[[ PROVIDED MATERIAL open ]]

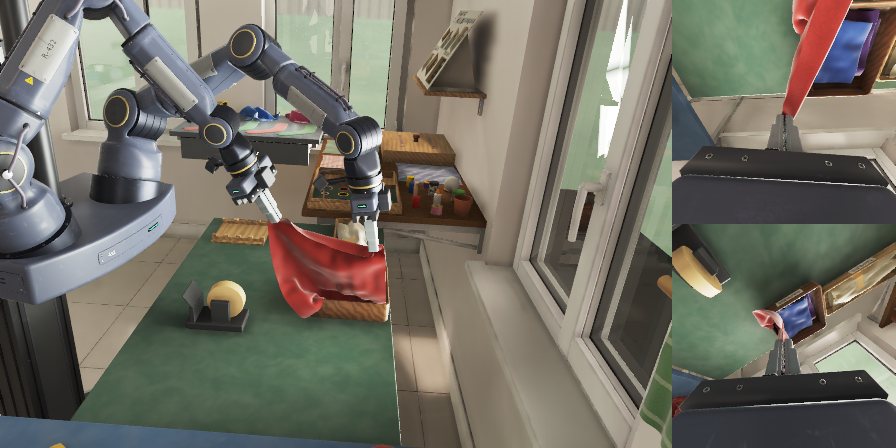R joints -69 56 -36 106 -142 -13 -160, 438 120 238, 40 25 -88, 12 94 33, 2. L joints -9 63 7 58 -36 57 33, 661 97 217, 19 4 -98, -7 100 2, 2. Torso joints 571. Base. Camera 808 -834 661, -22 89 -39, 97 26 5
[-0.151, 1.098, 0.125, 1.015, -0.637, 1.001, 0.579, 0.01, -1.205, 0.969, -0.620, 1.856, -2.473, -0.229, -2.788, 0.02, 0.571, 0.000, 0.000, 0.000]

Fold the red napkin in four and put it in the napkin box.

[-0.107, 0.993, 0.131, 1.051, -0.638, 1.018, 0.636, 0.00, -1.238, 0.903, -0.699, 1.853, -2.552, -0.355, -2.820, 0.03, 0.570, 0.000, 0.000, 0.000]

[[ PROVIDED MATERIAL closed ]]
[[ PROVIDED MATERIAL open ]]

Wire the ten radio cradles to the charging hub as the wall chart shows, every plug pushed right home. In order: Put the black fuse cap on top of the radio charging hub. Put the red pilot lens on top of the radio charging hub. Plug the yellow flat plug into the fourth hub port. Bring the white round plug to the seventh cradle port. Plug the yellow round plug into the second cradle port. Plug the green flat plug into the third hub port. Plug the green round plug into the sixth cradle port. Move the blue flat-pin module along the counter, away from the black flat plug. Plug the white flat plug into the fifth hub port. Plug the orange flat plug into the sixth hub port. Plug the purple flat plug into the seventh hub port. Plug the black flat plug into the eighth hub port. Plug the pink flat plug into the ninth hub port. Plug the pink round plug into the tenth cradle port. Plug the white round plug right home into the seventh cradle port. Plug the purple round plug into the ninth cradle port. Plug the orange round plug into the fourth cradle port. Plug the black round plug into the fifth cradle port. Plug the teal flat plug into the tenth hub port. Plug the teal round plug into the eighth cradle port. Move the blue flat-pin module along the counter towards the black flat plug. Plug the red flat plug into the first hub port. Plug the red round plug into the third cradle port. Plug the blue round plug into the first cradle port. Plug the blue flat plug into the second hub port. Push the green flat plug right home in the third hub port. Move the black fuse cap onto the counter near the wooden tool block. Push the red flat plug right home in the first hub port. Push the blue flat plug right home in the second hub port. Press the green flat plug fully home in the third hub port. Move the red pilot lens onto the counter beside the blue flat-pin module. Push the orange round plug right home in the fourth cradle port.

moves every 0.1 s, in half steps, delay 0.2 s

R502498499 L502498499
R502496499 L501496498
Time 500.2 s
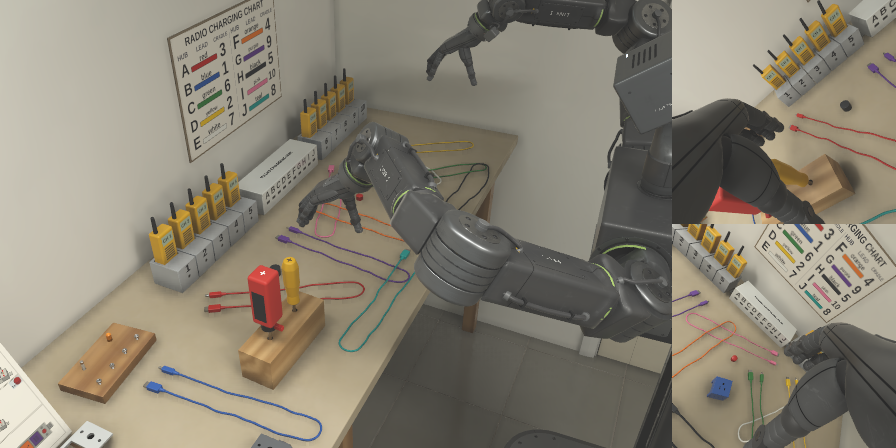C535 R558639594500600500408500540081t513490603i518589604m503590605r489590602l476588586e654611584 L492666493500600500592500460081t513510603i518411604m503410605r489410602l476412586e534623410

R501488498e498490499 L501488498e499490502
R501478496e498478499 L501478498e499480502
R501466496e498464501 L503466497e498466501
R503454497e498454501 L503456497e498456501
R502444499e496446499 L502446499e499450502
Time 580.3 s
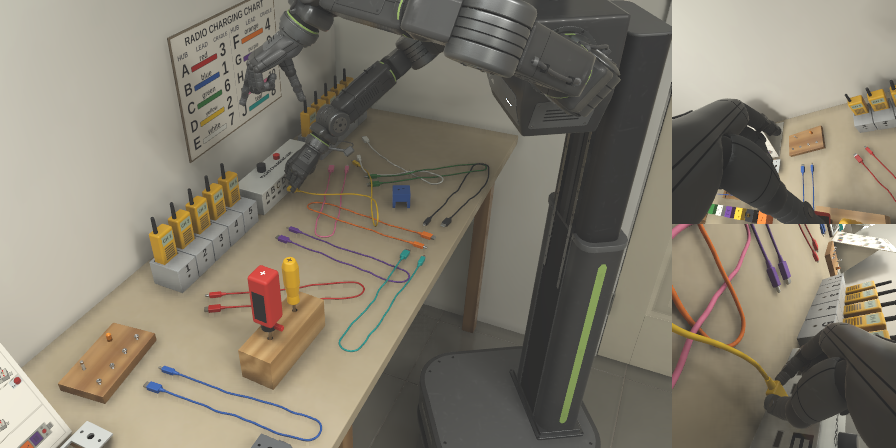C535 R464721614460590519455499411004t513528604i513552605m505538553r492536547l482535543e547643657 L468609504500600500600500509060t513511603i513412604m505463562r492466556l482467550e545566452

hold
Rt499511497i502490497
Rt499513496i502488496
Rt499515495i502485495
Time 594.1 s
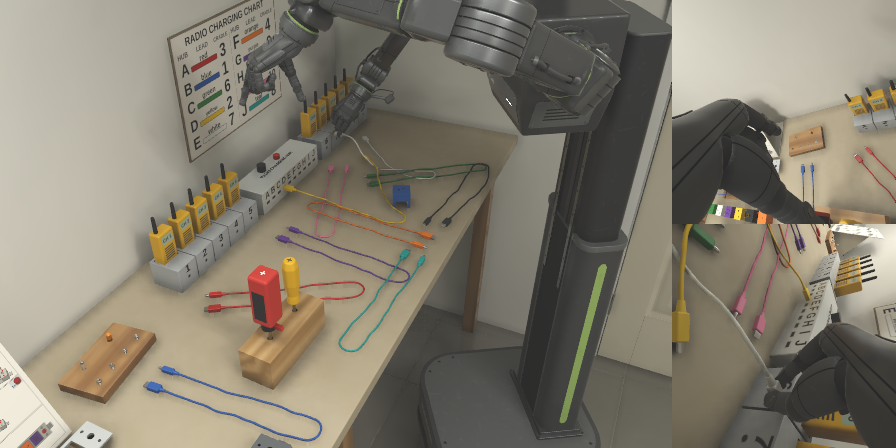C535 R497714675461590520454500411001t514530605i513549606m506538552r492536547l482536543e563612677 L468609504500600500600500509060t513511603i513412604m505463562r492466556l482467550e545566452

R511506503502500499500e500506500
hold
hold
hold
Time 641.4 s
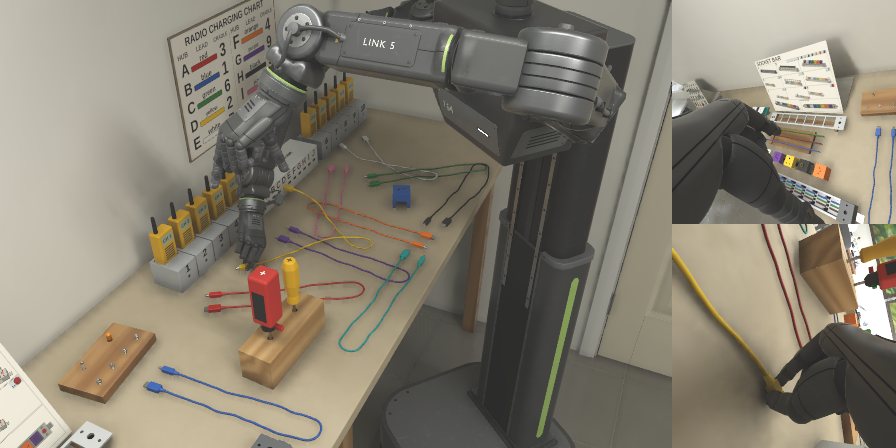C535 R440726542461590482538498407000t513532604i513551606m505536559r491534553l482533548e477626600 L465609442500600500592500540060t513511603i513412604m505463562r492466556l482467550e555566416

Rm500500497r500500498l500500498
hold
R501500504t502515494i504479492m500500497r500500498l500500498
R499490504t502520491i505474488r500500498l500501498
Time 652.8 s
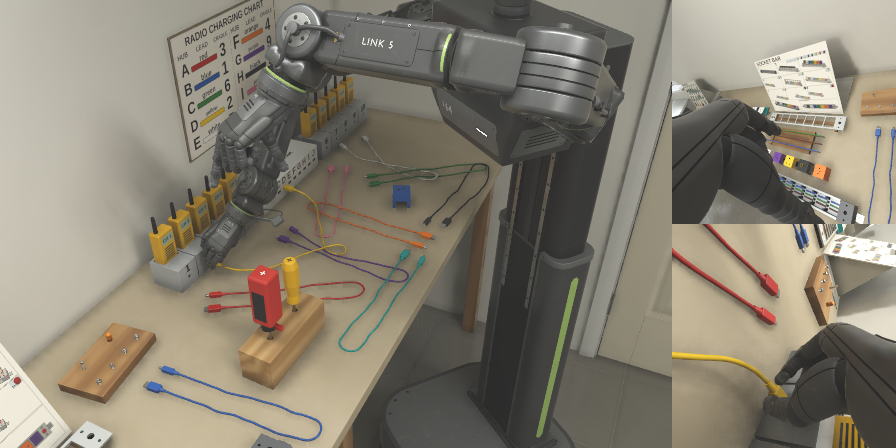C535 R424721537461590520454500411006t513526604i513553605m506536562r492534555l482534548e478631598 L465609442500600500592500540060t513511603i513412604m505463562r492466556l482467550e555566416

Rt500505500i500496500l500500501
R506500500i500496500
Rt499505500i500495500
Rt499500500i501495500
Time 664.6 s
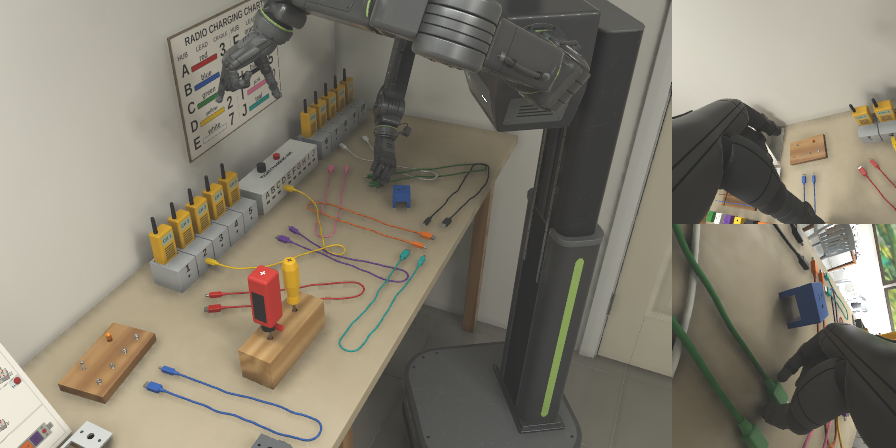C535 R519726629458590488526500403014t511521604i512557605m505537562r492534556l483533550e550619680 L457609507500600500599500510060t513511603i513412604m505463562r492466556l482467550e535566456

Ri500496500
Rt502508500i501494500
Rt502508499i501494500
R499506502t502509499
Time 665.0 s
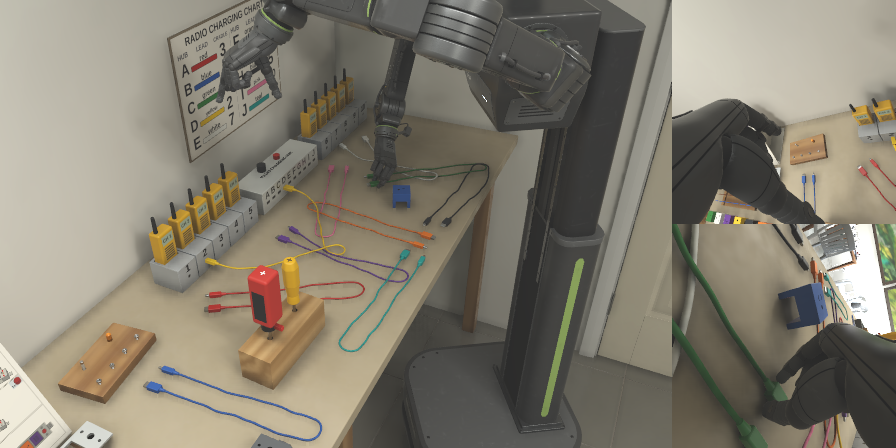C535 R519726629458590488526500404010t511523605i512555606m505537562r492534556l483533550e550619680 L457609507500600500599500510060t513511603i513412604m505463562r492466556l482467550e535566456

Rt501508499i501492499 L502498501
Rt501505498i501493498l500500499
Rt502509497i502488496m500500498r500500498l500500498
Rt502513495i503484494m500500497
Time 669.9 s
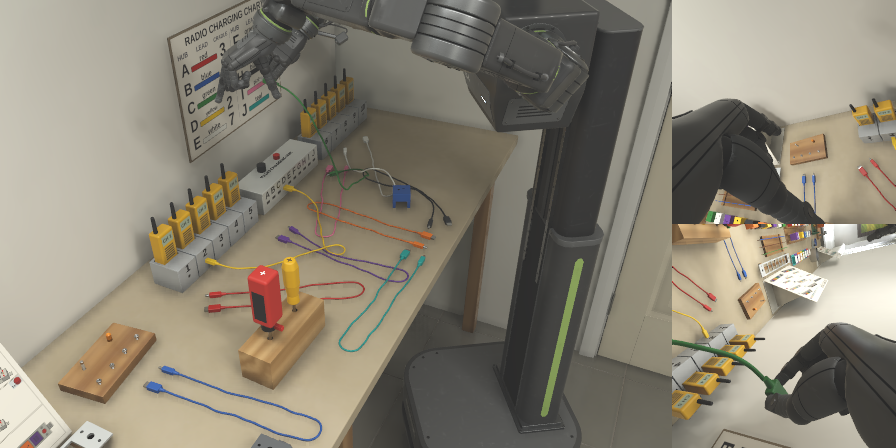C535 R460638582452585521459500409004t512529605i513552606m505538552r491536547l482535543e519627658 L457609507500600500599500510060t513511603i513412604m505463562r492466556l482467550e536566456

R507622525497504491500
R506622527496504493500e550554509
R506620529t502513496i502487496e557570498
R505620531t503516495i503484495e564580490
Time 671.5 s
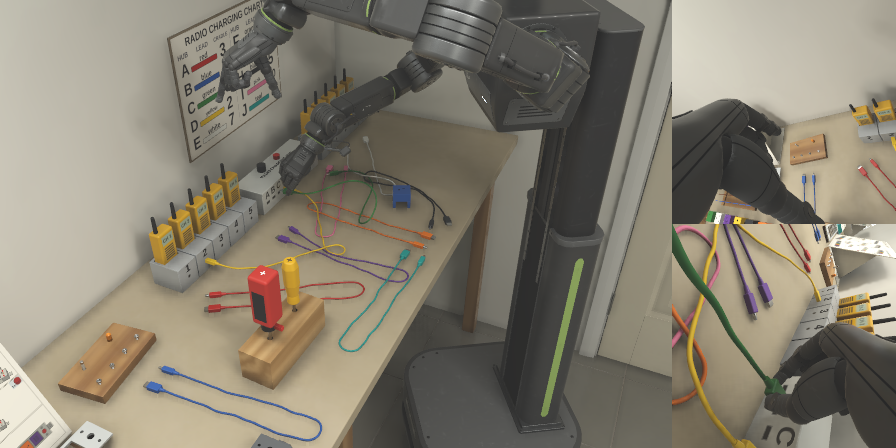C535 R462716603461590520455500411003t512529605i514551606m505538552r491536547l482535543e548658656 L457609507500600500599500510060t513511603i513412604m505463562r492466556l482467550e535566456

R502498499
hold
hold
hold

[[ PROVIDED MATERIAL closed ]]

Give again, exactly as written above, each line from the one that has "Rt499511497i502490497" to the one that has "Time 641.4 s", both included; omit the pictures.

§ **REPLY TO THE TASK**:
Rt499511497i502490497
Rt499513496i502488496
Rt499515495i502485495
Time 594.1 s
C535 R497714675461590520454500411001t514530605i513549606m506538552r492536547l482536543e563612677 L468609504500600500600500509060t513511603i513412604m505463562r492466556l482467550e545566452

R511506503502500499500e500506500
hold
hold
hold
Time 641.4 s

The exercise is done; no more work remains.